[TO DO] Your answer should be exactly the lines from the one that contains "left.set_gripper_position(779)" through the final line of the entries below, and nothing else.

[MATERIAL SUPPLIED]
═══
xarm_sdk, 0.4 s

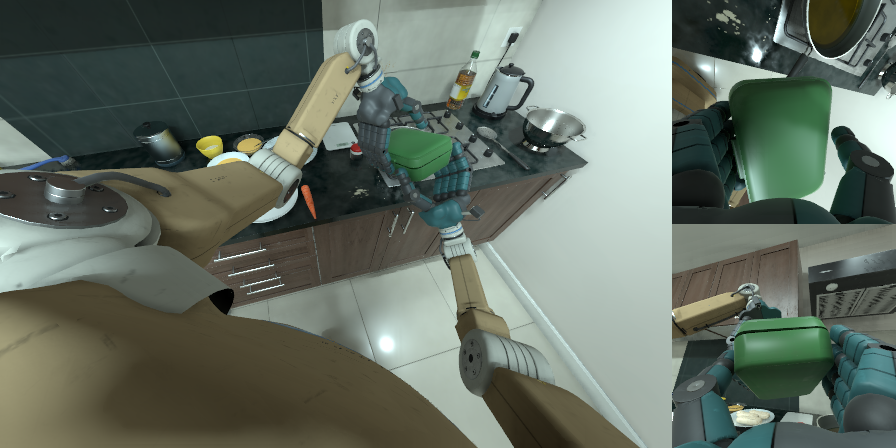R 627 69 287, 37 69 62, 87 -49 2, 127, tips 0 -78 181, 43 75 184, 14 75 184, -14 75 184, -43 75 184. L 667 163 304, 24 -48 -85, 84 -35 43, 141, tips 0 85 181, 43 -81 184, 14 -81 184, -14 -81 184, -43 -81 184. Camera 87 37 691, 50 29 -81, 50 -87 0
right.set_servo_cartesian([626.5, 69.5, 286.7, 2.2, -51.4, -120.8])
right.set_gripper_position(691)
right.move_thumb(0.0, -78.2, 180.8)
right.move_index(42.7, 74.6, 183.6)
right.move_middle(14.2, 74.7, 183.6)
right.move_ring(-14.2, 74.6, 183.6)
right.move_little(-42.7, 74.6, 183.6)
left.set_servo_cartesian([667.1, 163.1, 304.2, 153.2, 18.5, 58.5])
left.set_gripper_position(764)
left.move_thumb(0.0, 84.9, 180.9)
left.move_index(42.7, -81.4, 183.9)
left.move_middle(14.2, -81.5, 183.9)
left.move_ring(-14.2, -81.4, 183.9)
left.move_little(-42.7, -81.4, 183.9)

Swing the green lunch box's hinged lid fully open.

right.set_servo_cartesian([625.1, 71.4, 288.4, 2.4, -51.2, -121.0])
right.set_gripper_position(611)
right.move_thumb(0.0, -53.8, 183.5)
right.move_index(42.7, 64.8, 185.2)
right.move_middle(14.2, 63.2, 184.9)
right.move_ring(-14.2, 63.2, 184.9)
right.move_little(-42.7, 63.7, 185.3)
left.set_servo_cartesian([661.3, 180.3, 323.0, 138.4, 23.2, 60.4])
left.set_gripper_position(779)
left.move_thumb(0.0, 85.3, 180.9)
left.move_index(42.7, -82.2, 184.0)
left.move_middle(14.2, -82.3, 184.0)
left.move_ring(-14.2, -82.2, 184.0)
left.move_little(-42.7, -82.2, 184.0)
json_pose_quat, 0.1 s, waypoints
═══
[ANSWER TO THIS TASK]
left.set_gripper_position(779)
left.move_thumb(0.0, 85.3, 180.9)
left.move_index(42.7, -82.2, 184.0)
left.move_middle(14.2, -82.3, 184.0)
left.move_ring(-14.2, -82.2, 184.0)
left.move_little(-42.7, -82.2, 184.0)
json_pose_quat, 0.1 s, waypoints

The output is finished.